Deficiency in magnesium, a very important mineral for overall health, is also rampant in today’s society. Magnesium deficiency often goes undetected, because serum magnesium levels do not always reflect the actual amount of magnesium present in cells.
Older studies based on RDA estimated that magnesium deficiency occurred in 15-20% of the population. However, recent research indicates that over half the US population has some form of low-level magnesium deficiency, which can still cause symptoms like fatigue, muscle tension, and nervousness. In the long run, low magnesium can affect cardiovascular health, play a role in diabetes development, interfere with sleep quality, and affect mental health.
Over 50% of the population does not even meet standard RDAs for magnesium.
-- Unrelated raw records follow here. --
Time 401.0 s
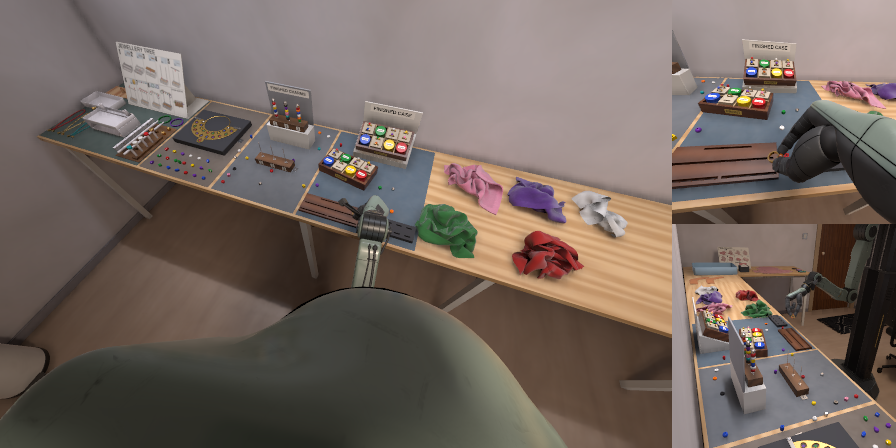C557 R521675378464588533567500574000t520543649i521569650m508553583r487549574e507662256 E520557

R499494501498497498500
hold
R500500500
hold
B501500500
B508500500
Furthermore, experts have called for a reexamination of the magnesium RDA, because many individuals require higher dosages to function optimally.
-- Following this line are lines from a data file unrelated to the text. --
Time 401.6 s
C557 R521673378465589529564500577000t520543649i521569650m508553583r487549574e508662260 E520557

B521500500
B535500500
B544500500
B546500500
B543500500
Another highly important mineral, calcium, is reported as deficient in over 40% of the US population, although an estimated 20% of adults actually exceed the calcium RDA. Calcium deficiency can result in bone weakening and loss, and it can also affect the muscles because calcium plays a vital role in the signaling necessary for contracting and relaxing muscles.
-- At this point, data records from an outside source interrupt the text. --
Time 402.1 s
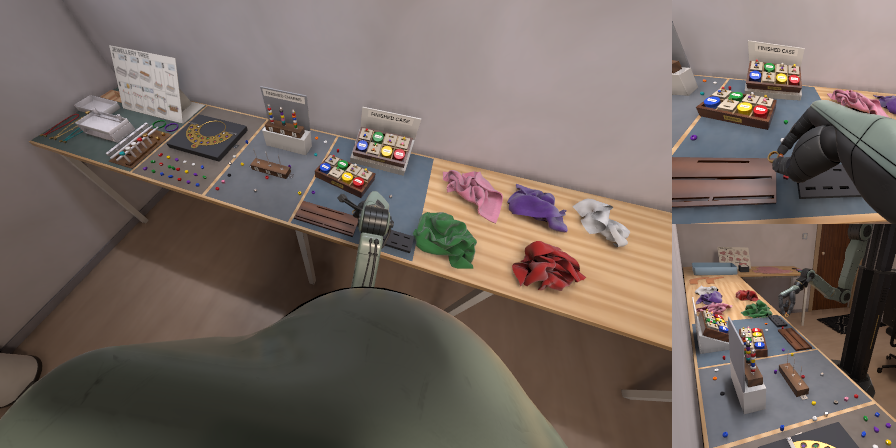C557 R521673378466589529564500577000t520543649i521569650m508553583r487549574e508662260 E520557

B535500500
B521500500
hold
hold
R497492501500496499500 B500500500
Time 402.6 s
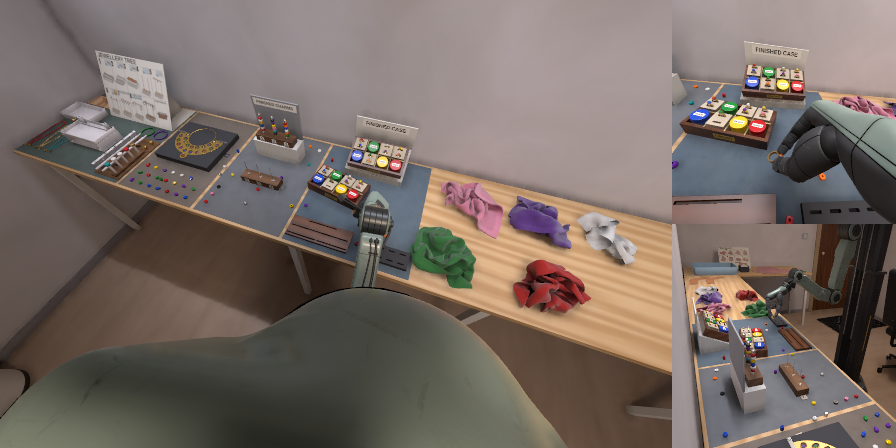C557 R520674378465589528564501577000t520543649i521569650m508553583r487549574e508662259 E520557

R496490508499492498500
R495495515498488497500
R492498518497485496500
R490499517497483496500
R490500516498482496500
However, increasing calcium supplementation or fortification alone may not always be beneficial. If the body is not equipped to properly absorb it, excess calcium can build up in soft tissues, leading to very serious conditions including cardiovascular diseases. Calcium works with vitamin D, vitamin K, magnesium, and several other nutrients. Resultantly, people trying to increase calcium intake without adding other nutrients that work with it can actually do more harm than good, especially if they already have too much.
Conclusion: Dealing with suboptimal nutrient levels is essential
While RDAs by design prevent outright nutrient deficiencies, they are often ill-equipped to provide insight on how to manage suboptimal nutrient levels, especially in people who havechronic illness. Also, if you’re already deficient in a nutrient, sticking to the RDA to address that deficiency is analogous to filling a dried up lake with a spoon.
To address some of these nutrient deficiencies, many practitioners prescribe an initial loading dose before stepping down to a maintenance dose. Researchers have already reported several positive examples of improved health that occurred due to increasing nutrient intake above the RDA. For patients dealing cardiovascular disease, magnesium supplementation doses of up to 800 mg, which is twice the RDA, have proven to effectively regulate blood pressure.
Additionally, pregnant women who struggle with vitamin D deficiency may benefit from taking up to 4000 IU, ten times the normal RDA. Many conflicting reports and recommendations exist for vitamin D’s RDA, which was set to 400 IU/day. However, many researchers and clinicians have realized that higher doses of vitamin D can benefit the body without causing adverse side effects.
While the current tolerable uptake level for vitamin D is set at 10,000 IU, many doctors have begun to prescribe doses far above that. For daily use, some clinicians recommend up to 15,000 IU per day. For those with severe deficiency, doctors may prescribe a vitamin D dosage as high as 50,000 IU per day for a couple weeks, before recommending patients retest.
If you’re looking to replenish your nutrient deficiencies, we recommend working with a qualified naturopathic doctor or nutritionist. They can order a test for you to determine your nutrient levels and prescribe an appropriate protocol to bring your nutrient levels into optimal ranges.